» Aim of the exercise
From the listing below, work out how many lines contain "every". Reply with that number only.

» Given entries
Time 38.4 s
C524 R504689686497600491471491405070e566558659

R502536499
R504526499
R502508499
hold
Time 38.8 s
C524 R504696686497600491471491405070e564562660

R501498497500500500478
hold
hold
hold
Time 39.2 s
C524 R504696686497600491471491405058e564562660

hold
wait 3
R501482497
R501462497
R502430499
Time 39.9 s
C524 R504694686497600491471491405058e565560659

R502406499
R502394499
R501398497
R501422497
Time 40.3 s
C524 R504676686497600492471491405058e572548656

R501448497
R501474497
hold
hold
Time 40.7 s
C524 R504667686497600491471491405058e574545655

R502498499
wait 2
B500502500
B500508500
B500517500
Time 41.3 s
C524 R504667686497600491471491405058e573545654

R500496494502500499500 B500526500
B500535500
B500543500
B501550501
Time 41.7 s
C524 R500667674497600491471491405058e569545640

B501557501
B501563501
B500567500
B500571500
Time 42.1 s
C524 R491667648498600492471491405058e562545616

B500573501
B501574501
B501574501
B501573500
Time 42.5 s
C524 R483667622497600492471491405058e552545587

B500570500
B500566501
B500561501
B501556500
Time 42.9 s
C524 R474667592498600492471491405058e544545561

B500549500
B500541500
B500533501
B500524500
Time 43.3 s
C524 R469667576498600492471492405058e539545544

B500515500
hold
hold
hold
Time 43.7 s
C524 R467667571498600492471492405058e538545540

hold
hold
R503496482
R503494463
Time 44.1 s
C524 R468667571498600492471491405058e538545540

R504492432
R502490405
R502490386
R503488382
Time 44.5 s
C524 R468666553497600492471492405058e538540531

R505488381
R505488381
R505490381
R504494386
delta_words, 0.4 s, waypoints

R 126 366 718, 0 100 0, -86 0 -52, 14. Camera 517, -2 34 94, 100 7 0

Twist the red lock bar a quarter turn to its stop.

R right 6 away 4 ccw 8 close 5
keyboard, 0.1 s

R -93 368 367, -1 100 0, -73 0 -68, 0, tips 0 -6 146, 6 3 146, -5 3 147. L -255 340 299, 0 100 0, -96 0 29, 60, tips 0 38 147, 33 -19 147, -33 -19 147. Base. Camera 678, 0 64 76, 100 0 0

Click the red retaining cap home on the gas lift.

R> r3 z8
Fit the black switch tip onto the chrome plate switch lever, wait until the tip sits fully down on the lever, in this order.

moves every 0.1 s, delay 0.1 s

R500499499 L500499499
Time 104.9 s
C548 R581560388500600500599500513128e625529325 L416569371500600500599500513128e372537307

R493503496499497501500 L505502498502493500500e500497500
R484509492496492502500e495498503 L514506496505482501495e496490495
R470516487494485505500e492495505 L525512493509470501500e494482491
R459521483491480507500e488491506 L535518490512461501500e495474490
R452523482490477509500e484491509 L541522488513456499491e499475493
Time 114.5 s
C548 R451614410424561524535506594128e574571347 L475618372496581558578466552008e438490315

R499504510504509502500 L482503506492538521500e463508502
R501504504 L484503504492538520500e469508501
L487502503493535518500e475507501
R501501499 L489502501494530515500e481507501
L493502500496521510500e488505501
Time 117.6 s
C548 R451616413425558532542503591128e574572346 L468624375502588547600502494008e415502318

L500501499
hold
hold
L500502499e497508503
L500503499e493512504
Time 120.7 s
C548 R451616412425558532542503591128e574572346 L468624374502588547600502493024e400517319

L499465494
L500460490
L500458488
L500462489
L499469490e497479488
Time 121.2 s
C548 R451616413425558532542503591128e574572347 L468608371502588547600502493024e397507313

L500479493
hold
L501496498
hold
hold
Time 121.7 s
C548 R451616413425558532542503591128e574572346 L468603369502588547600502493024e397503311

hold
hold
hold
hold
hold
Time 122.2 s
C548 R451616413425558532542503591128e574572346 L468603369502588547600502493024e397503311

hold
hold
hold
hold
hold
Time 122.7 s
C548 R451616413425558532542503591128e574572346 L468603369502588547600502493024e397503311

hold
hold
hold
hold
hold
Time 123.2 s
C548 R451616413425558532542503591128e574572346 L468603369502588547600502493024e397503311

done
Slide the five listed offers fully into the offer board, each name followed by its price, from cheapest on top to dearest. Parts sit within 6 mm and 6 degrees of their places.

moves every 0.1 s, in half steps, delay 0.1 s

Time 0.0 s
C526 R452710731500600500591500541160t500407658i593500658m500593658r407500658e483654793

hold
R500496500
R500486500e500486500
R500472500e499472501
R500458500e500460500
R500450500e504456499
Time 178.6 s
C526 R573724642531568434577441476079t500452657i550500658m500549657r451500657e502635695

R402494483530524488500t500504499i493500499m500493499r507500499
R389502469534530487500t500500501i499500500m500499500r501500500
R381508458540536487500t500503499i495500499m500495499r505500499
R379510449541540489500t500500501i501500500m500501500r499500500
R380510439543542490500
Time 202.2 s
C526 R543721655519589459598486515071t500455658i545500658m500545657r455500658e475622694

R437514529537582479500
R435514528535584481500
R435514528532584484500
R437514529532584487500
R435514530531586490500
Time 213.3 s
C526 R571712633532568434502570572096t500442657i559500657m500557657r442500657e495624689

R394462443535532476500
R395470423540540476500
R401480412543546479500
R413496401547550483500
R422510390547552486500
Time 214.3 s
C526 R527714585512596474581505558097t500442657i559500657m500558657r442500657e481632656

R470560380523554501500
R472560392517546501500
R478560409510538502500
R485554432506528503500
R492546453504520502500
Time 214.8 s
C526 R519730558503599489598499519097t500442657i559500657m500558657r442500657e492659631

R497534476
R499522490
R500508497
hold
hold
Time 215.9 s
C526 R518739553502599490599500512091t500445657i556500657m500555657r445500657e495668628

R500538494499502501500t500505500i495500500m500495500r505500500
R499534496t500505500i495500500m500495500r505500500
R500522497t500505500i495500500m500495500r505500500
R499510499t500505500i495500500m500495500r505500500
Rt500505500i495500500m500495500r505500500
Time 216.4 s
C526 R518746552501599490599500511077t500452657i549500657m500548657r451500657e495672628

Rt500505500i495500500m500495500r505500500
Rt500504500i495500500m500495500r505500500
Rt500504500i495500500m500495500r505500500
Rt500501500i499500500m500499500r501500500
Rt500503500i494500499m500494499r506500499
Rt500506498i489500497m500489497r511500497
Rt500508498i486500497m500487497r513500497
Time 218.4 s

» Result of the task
2